To the garlic-lemon mixture, stir in the yogurt and ¼ teaspoon salt. Divide among 4 serving bowls, then set aside at room temperature. In a small bowl, toss together the cilantro, mint and dill; set aside. In a large Dutch oven over medium-high, combine 3 quarts water and the vinegar; bring to a boil. Break 1 egg into a small bowl, ramekin or teacup. Add the egg to the water by holding the bowl just above the surface, tilting it and letting the egg slide in; the egg will sink. Repeat with the remaining eggs, spacing them evenly and noting the order added. Simmer gently, uncovered and without stirring, until the whites are set but the yolks are still soft, 3 to 4 minutes; do not boil.

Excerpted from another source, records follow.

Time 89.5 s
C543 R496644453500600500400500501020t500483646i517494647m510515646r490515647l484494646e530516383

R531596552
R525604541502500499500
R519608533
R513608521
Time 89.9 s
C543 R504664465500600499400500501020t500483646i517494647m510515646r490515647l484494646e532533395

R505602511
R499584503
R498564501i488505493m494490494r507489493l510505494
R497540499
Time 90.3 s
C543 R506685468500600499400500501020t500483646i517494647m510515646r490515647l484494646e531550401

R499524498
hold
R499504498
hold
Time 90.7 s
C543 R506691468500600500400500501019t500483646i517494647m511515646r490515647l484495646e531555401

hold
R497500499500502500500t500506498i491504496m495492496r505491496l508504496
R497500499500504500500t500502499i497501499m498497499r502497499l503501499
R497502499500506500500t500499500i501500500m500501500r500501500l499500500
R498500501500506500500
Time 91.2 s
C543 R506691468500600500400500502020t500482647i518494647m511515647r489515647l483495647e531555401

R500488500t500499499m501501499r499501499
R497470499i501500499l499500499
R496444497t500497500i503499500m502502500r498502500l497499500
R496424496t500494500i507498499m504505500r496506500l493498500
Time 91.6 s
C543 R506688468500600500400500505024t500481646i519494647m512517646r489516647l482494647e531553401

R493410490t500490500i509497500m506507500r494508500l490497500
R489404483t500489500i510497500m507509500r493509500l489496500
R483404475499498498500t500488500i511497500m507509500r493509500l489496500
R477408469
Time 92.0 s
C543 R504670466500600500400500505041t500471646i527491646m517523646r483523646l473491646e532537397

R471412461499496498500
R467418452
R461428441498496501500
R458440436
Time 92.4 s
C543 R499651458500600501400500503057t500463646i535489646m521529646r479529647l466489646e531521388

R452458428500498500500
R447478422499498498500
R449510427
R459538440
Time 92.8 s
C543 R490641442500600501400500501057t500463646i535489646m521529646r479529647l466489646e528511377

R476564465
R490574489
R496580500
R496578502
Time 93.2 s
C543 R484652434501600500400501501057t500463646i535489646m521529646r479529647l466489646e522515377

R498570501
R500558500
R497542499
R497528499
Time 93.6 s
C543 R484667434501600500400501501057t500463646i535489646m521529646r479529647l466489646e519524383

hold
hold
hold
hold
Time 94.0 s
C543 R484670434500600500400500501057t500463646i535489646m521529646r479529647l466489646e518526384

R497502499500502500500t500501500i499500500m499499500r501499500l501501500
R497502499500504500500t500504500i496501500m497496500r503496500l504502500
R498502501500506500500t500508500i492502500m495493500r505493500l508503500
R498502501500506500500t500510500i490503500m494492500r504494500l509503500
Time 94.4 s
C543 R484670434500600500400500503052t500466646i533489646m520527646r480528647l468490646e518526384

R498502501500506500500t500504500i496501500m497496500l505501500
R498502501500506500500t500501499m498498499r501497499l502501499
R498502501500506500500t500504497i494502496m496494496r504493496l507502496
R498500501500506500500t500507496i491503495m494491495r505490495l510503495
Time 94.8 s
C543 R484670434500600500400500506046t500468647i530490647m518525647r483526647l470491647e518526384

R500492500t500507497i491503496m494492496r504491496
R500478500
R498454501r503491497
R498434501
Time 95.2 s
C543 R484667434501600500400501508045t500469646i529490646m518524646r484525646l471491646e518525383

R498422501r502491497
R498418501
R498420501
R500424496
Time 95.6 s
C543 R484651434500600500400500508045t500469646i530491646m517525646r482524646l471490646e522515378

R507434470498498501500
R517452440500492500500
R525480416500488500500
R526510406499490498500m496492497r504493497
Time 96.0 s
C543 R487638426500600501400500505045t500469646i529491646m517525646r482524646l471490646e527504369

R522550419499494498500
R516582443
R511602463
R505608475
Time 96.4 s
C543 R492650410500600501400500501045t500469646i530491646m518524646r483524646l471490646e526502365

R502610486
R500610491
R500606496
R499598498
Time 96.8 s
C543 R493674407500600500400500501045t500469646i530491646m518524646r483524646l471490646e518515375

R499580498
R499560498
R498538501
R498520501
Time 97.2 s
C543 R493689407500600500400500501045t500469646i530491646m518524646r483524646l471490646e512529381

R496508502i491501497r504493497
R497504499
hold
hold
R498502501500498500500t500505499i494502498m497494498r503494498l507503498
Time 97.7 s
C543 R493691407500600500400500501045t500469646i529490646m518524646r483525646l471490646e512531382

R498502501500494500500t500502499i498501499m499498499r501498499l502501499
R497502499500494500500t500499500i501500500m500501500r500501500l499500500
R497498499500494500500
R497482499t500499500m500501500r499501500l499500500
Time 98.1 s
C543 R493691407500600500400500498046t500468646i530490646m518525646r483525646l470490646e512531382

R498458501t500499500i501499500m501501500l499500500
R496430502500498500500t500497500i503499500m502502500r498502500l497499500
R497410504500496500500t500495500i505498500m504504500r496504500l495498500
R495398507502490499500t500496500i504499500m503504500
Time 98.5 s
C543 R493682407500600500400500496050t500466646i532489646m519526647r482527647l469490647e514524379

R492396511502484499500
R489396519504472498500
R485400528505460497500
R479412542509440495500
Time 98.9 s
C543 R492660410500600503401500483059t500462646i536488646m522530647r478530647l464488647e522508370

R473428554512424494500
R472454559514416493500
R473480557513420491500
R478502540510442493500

Using a slotted spoon, remove the eggs one at a time in the order they were added, allowing excess water to drain off, and place on a plate. Let drain for a few minutes, then place 1 egg in each bowl, setting it on the yogurt. Drizzle each serving with 1 tablespoon of the Aleppo butter and top with the herbs, dividing it evenly. Sprinkle with sea salt (if using).